A mortal, deeply-afflicted hearers, may sink into the next world, without having a mourning-steed prance after him, just as he makes his entrance into this, without having a festive-nag trot before him. We, for our part, have jointly taken the funeral-cup beforehand, in order to be able to go through it all; for man expands by moistening, and shrinks up when he is dry, I mean, when he takes only solid food, like the bloodsucker, which, when out of water, loses four inches in length. And I hope I and the deeply afflicted funeral-procession have toasted the deceased sufficiently.
"And so then I see before me" ... —Here he beckoned to the Parson to toss out his nightcap, that something death-like might lie there on which his emotion could "vent itself—
"I see lying before me him, the never-to-be-forgotten Mr. Court-Physician, Sebastian Victor von Horion, and dead he is and is about to go down under the covering of earth, into the place full of long repose. What do we see still lying at rest before us but the diving-bell, wherein the covered soul descended into this vapory life,—what but the dry shell of a kernel which is sown for the first time in a second planet,—what but his hull,—what but (so to speak) the cast-off nightcap of his awakened spirit?

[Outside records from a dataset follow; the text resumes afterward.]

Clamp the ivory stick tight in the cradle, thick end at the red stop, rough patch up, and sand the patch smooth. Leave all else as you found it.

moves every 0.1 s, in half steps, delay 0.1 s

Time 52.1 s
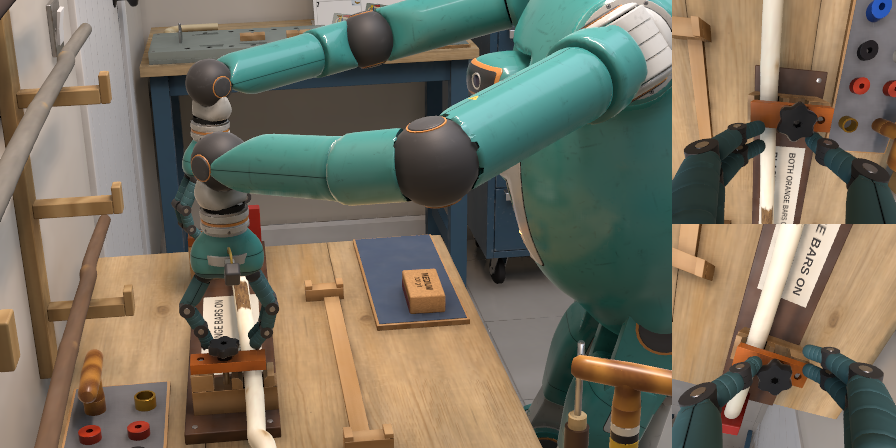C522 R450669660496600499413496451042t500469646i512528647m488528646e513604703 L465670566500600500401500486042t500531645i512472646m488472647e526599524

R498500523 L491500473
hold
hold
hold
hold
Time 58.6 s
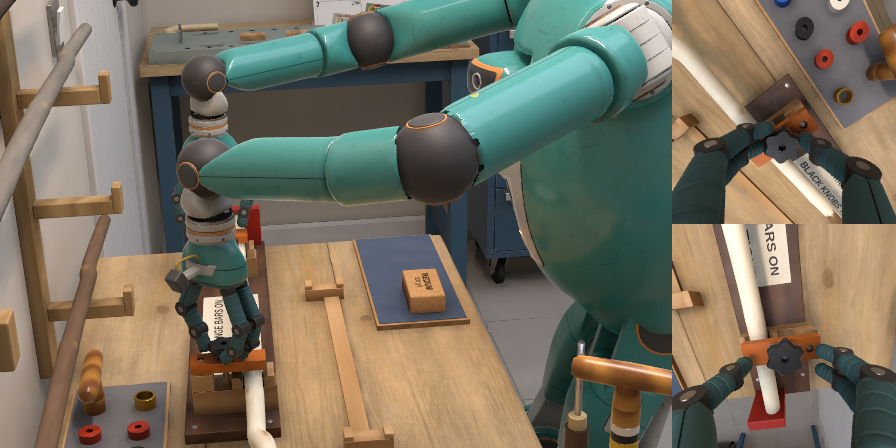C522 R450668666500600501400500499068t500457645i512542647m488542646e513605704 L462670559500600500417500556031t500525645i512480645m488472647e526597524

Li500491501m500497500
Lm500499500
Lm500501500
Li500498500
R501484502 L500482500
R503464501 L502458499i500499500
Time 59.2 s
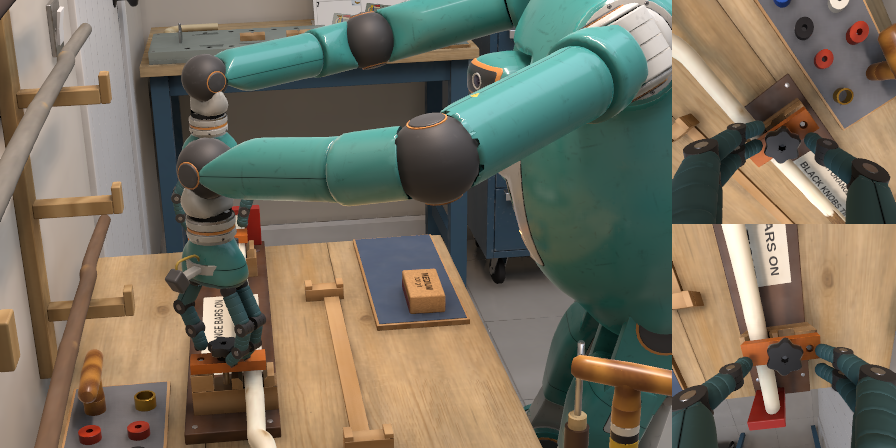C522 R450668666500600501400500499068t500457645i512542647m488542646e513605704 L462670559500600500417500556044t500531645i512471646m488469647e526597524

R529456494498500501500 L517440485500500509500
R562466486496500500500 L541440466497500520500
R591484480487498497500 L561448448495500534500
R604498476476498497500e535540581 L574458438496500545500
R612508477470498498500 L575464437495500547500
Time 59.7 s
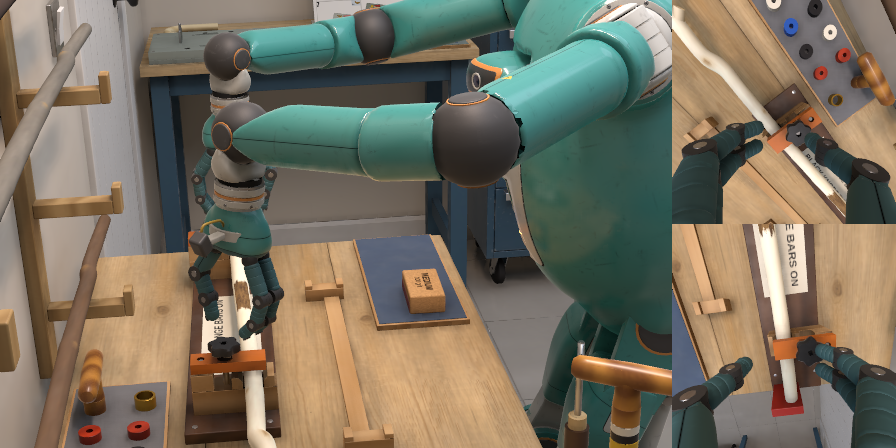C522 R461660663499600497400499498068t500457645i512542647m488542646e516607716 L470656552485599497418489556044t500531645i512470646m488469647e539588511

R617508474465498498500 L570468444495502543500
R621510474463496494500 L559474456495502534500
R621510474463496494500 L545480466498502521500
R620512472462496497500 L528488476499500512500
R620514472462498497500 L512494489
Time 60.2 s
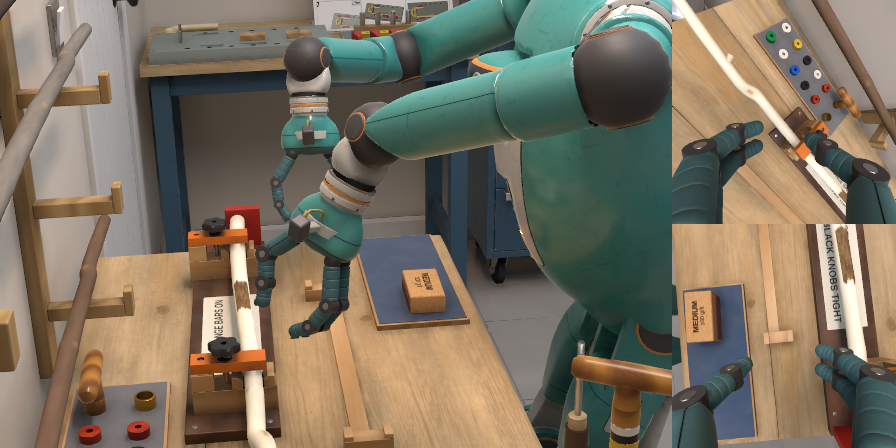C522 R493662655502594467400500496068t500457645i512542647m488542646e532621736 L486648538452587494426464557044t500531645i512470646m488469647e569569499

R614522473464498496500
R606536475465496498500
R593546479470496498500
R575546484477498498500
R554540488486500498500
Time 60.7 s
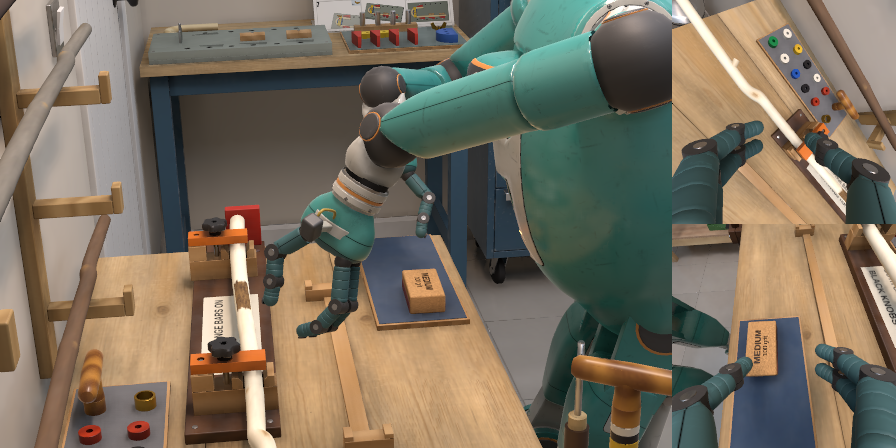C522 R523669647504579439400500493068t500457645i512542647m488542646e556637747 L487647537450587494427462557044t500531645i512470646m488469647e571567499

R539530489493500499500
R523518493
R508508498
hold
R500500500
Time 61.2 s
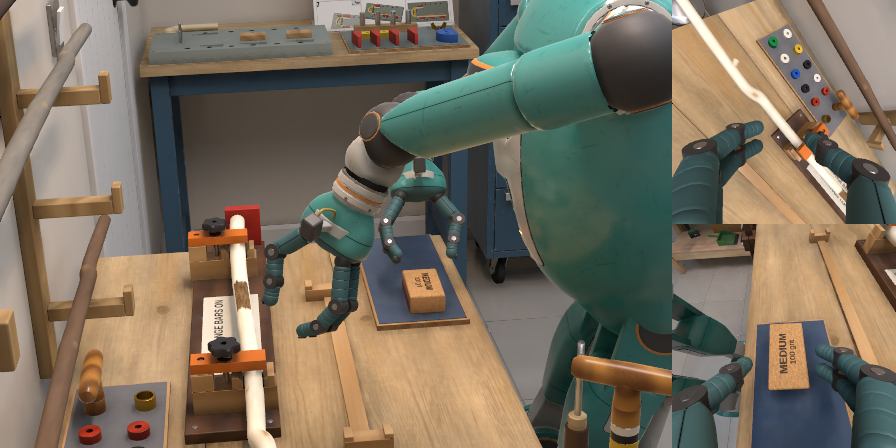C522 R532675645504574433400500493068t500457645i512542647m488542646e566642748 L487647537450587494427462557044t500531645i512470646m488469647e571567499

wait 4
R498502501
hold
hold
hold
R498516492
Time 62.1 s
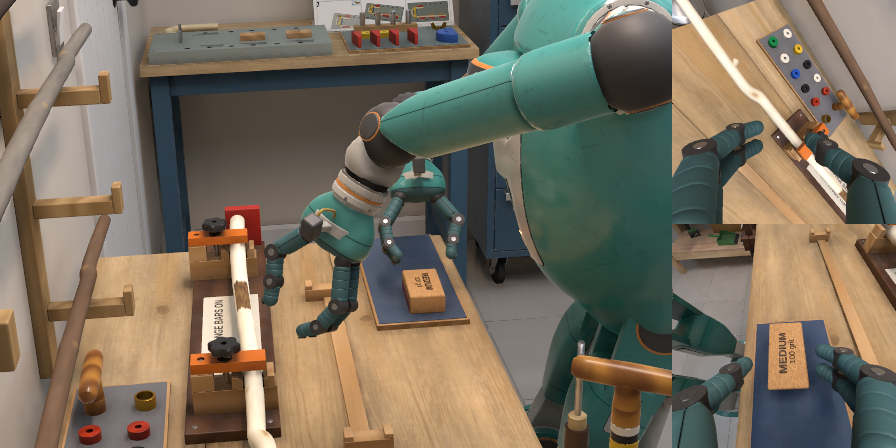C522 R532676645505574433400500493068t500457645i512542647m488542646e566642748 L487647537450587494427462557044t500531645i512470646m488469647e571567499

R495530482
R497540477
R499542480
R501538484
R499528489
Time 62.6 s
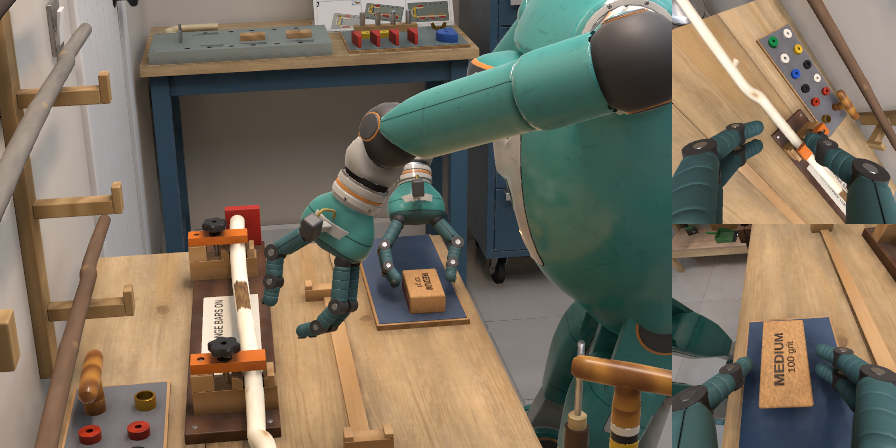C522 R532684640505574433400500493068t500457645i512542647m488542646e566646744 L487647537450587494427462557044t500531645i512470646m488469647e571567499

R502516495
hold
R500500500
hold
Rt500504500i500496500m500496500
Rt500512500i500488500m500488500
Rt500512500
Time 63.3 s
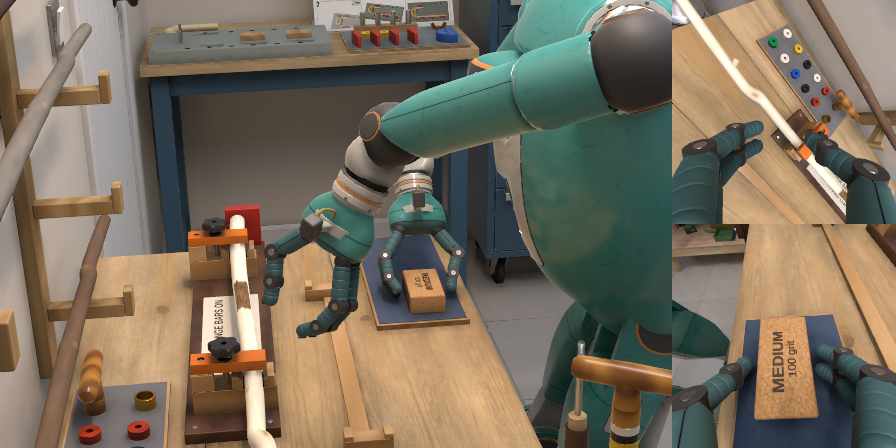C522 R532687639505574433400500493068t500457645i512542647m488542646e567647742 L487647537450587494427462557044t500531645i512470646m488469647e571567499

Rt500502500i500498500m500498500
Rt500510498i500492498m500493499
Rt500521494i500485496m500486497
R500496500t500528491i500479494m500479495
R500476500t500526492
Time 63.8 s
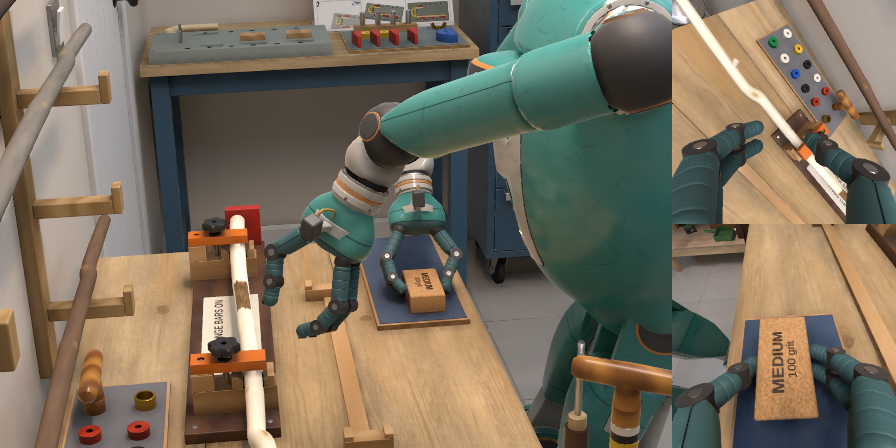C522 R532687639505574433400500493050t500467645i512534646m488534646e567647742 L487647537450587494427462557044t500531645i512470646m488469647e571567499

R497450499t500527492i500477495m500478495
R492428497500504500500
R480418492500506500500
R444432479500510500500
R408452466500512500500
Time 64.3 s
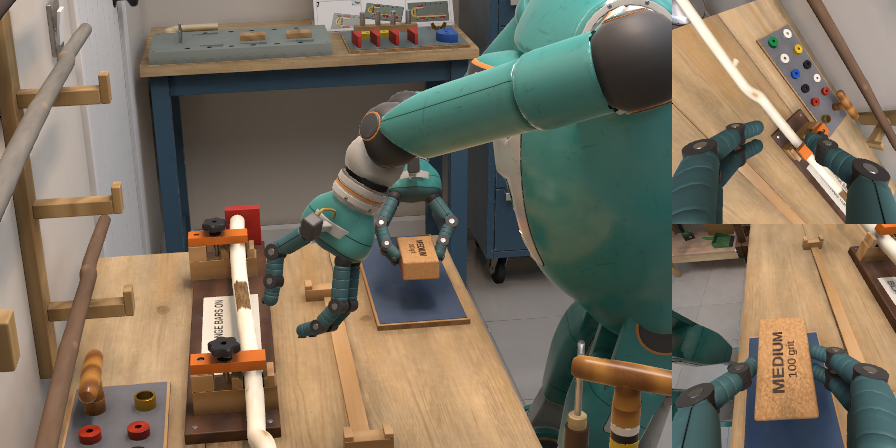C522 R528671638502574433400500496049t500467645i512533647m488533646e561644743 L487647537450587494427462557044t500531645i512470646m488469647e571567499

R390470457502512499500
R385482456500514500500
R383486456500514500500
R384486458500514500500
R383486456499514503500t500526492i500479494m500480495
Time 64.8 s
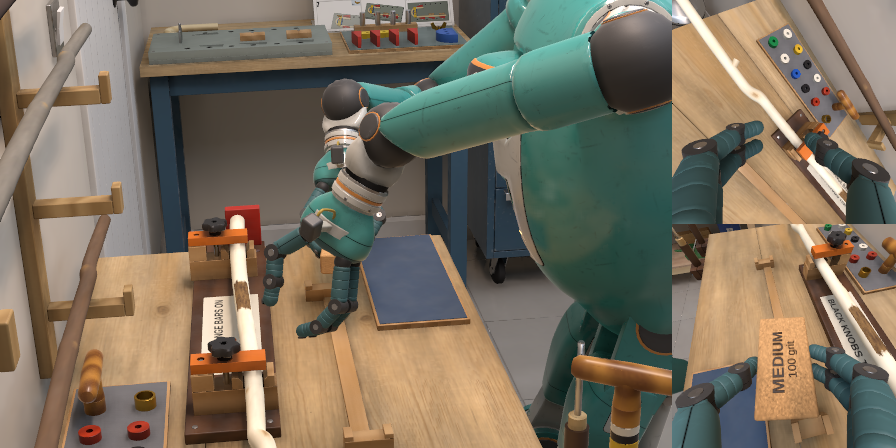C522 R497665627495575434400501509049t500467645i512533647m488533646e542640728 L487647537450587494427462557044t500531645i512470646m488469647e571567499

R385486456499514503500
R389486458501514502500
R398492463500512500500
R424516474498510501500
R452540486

"Behold, weeping hearers, this emblematic pale cap! Here it lies, the head is out of it, which once mused therein. Our Victor is gone and is hushed, who talked so often of mathematics, clinical medicine, heraldry, precautionary jurisprudence, medicina forensis, Sphragistics and their auxiliary sciences. We have lost much in him—who shall console you for this loss, excellent Herr von Schleunes, and the other gentlemen likewise? One has not however, absolutely, in this absurd life, which may well be a sort of ante-death, time enough to administer proper consolation. Not merely church-pews are often built on tombstones, but also princely chairs—they particularly—and even pulpits.
"Can it be supposed that thy soul, deceased Sebastian, in its intermediate state after death, should know anything of its body, from which it is unpacked, as out of its hat-box, and of the last honors which we here pay to its case? If it still has consciousness and an eye for this room, wherein it has been so often, then will it be glad that the three holy kings, of whom the Moor is Cato the Elder, are standing round its worm-bag, hardly willing to let the bag go; it must be pleased, that we are unitedly lamenting: where is his equal in common chemistry, in physiognomies and physiognomy,—in the modern languages,—in the doctrine of ribbons, from which he imbibed a love for all kinds of ribbons? Who sought less than he that strict concatenation of ideas, which misleads the Germans to cement good ones with bad ones, and to use more mortar than stones? Not even the Court—hence he never liked to go thither, when fun was going forward—could break him off from a certain serious sedate way, which he ran even into a ridiculous one, which last was always his aim.—By heaven! through the hour-glass of death, through which he peeped, as through a pocket spyglass, everything came out so small to him, that he knew not why he should be serious—I hope I may not be standing here alive and well, if in the aforesaid glass all the steps of the throne did not appear to him as diminutive as the thumb-long wood-stair of the tree-frog in his preserving jar.